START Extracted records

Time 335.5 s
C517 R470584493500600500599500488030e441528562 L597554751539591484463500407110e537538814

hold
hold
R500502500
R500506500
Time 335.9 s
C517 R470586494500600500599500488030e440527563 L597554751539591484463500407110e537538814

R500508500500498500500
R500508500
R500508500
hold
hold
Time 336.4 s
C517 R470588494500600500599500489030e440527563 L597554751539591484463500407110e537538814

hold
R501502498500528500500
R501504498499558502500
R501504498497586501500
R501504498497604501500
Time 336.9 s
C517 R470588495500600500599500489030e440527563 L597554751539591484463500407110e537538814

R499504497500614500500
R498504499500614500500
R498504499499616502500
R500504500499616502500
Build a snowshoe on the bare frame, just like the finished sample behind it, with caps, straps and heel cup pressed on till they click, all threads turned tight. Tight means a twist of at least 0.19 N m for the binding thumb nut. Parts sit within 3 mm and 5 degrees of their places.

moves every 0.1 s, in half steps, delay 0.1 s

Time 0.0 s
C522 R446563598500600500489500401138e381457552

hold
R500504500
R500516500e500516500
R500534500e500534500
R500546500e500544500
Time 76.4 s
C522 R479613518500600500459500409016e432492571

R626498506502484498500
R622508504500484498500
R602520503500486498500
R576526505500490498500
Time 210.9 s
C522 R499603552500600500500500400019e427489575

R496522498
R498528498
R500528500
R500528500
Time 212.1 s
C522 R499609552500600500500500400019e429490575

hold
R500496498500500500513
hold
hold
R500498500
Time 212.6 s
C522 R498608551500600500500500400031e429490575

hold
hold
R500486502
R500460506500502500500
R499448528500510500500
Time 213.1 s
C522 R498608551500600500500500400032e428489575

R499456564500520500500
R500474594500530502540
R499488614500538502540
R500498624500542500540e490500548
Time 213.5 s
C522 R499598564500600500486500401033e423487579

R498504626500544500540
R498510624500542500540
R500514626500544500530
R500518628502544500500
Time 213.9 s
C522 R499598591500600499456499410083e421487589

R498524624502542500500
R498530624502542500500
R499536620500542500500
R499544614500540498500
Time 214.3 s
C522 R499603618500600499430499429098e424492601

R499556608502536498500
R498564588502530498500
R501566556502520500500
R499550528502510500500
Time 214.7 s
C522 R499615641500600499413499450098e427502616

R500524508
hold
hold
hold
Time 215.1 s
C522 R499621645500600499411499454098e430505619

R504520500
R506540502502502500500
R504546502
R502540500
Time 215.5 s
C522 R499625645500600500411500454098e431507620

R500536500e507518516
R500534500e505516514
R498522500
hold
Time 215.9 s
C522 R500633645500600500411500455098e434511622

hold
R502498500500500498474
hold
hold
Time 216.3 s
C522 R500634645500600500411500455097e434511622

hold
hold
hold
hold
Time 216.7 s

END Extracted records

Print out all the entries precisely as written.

Time 335.5 s
C517 R470584493500600500599500488030e441528562 L597554751539591484463500407110e537538814

hold
hold
R500502500
R500506500
Time 335.9 s
C517 R470586494500600500599500488030e440527563 L597554751539591484463500407110e537538814

R500508500500498500500
R500508500
R500508500
hold
hold
Time 336.4 s
C517 R470588494500600500599500489030e440527563 L597554751539591484463500407110e537538814

hold
R501502498500528500500
R501504498499558502500
R501504498497586501500
R501504498497604501500
Time 336.9 s
C517 R470588495500600500599500489030e440527563 L597554751539591484463500407110e537538814

R499504497500614500500
R498504499500614500500
R498504499499616502500
R500504500499616502500
Build a snowshoe on the bare frame, just like the finished sample behind it, with caps, straps and heel cup pressed on till they click, all threads turned tight. Tight means a twist of at least 0.19 N m for the binding thumb nut. Parts sit within 3 mm and 5 degrees of their places.

moves every 0.1 s, in half steps, delay 0.1 s

Time 0.0 s
C522 R446563598500600500489500401138e381457552

hold
R500504500
R500516500e500516500
R500534500e500534500
R500546500e500544500
Time 76.4 s
C522 R479613518500600500459500409016e432492571

R626498506502484498500
R622508504500484498500
R602520503500486498500
R576526505500490498500
Time 210.9 s
C522 R499603552500600500500500400019e427489575

R496522498
R498528498
R500528500
R500528500
Time 212.1 s
C522 R499609552500600500500500400019e429490575

hold
R500496498500500500513
hold
hold
R500498500
Time 212.6 s
C522 R498608551500600500500500400031e429490575

hold
hold
R500486502
R500460506500502500500
R499448528500510500500
Time 213.1 s
C522 R498608551500600500500500400032e428489575

R499456564500520500500
R500474594500530502540
R499488614500538502540
R500498624500542500540e490500548
Time 213.5 s
C522 R499598564500600500486500401033e423487579

R498504626500544500540
R498510624500542500540
R500514626500544500530
R500518628502544500500
Time 213.9 s
C522 R499598591500600499456499410083e421487589

R498524624502542500500
R498530624502542500500
R499536620500542500500
R499544614500540498500
Time 214.3 s
C522 R499603618500600499430499429098e424492601

R499556608502536498500
R498564588502530498500
R501566556502520500500
R499550528502510500500
Time 214.7 s
C522 R499615641500600499413499450098e427502616

R500524508
hold
hold
hold
Time 215.1 s
C522 R499621645500600499411499454098e430505619

R504520500
R506540502502502500500
R504546502
R502540500
Time 215.5 s
C522 R499625645500600500411500454098e431507620

R500536500e507518516
R500534500e505516514
R498522500
hold
Time 215.9 s
C522 R500633645500600500411500455098e434511622

hold
R502498500500500498474
hold
hold
Time 216.3 s
C522 R500634645500600500411500455097e434511622

hold
hold
hold
hold
Time 216.7 s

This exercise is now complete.